Advanced features

Handling multiple input files

Sometimes you have multiple input files that you want to merge for one sample. For example, a common use case is a single library that was spread across multiple sequencing lanes, yielding multiple input files that need to be merged, and then run through the pipeline as one. Rather than putting multiple lines in your sample annotation sheet, which causes conceptual and analytical challenges, we introduce two ways to merge these:

  1. Use shell expansion characters (like ‘*’ or ‘[]’) in your data_source definition or filename (good for simple merges)
  2. Specify a merge table which maps input files to samples for samples with more than one input file (infinitely customizable for more complicated merges).

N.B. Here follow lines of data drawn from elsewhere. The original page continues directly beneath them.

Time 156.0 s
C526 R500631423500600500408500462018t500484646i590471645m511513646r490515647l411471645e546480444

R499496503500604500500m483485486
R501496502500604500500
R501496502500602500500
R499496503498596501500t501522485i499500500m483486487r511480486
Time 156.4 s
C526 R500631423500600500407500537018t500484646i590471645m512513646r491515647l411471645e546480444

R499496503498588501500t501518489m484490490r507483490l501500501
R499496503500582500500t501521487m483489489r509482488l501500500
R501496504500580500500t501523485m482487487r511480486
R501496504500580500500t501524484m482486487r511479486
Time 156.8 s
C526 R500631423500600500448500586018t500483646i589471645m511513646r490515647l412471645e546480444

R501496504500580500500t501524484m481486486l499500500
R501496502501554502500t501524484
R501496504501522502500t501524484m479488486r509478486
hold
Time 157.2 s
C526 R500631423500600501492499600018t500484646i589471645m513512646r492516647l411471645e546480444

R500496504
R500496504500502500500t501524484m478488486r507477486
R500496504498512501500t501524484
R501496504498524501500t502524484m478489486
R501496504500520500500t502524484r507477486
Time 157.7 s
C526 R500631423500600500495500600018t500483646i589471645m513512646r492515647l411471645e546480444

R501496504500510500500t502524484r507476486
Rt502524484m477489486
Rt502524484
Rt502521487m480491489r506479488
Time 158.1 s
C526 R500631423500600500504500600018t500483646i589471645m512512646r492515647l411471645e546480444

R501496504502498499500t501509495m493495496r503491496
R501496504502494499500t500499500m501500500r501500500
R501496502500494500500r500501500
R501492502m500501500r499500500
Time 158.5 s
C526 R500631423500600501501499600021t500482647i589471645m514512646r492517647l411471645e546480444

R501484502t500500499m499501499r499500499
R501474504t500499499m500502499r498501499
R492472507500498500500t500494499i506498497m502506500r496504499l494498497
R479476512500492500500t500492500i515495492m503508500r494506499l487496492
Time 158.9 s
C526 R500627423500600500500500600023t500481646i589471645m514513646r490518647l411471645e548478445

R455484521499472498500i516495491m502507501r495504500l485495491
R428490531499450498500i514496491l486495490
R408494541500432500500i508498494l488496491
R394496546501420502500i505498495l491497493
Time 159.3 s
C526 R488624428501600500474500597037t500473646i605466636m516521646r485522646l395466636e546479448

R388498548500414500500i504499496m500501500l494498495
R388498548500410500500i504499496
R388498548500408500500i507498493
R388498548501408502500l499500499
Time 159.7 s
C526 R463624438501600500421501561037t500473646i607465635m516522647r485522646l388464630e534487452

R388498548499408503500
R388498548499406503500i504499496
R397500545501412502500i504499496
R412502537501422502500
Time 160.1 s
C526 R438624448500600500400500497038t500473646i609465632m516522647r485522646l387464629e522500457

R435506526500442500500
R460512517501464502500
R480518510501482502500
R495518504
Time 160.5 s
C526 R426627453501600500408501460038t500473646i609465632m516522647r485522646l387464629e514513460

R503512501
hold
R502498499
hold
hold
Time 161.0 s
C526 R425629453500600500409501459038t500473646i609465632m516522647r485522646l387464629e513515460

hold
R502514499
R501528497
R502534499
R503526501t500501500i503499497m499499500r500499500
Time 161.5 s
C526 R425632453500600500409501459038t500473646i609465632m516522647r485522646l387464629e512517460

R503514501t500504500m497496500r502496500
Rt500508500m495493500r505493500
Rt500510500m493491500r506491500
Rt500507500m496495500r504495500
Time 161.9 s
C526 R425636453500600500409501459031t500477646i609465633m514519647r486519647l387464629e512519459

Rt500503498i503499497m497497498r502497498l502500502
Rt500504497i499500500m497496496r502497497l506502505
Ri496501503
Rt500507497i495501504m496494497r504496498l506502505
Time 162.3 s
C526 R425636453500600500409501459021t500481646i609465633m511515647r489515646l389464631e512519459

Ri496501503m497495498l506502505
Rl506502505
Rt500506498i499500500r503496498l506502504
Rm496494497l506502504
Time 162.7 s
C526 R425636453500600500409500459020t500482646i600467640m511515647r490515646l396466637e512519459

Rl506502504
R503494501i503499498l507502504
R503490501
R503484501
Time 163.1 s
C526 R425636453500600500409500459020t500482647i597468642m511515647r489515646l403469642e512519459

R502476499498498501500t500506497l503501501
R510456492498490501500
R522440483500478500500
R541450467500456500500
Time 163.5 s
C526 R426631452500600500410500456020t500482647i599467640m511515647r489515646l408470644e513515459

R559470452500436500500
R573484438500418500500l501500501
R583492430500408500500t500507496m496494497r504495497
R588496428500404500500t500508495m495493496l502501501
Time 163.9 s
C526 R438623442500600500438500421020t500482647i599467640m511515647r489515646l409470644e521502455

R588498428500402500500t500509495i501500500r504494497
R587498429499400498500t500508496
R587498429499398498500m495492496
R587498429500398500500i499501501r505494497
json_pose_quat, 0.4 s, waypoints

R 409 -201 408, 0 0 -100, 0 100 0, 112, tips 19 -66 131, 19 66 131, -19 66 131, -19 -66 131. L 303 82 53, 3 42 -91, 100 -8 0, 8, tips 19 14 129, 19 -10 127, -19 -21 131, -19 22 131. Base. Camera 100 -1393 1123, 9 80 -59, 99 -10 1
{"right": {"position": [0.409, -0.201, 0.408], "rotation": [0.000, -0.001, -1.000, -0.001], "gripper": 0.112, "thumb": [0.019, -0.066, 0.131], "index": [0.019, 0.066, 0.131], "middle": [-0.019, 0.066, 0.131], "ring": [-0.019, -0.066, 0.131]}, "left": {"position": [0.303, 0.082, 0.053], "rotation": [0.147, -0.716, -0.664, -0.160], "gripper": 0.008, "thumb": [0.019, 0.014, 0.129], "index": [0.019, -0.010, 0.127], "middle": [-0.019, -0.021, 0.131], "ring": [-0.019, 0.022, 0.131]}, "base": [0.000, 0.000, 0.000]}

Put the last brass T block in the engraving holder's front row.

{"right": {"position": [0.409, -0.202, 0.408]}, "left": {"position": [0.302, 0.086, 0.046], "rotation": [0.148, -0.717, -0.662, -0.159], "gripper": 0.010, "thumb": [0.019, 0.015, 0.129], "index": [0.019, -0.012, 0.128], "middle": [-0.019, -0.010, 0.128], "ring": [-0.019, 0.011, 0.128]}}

To do the first option, just change your data source specifications, like this:

data_R1: "${DATA}/{id}_S{nexseq_num}_L00*_R1_001.fastq.gz"
data_R2: "${DATA}/{id}_S{nexseq_num}_L00*_R2_001.fastq.gz"

To do the second option, just provide a merge table in the metadata section of your project config:

metadata:
merge_table: mergetable.csv

Make sure the sample_name column of this table matches, and then include any columns you need to point to the data. Looper will automatically include all of these files as input passed to the pipelines. Warning: do not use both of these options simultaneously for the same sample, it will lead to multiple merges.

Note: to handle different classes of input files, like read1 and read2, these are not merged and should be handled as different derived columns in the main sample annotation sheet (and therefore different arguments to the pipeline).

Connecting to multiple pipelines

If you have a project that contains samples of different types, then you may need to specify multiple pipeline repositories to your project. Starting in version 0.5, looper can handle a priority list of pipelines. Starting with version 0.6, these pointers should point directly at a pipeline interface files (instead of at directories as previously). in the metadata.pipeline_interfaces attribute.

For example:

metadata:
  pipeline_interfaces: [pipeline_iface1.yaml, pipeline_iface2.yaml]

In this case, for a given sample, looper will first look in pipeline_iface1.yaml to see if appropriate pipeline exists for this sample type. If it finds one, it will use this pipeline (or set of pipelines, as specified in the protocol_mappings section of the pipeline_interface.yaml file). Having submitted a suitable pipeline it will ignore the pipeline_iface2.yaml interface. However if there is no suitable pipeline in the first interface, looper will check the second and, if it finds a match, will submit that. If no suitable pipelines are found in any of the interfaces, the sample will be skipped as usual.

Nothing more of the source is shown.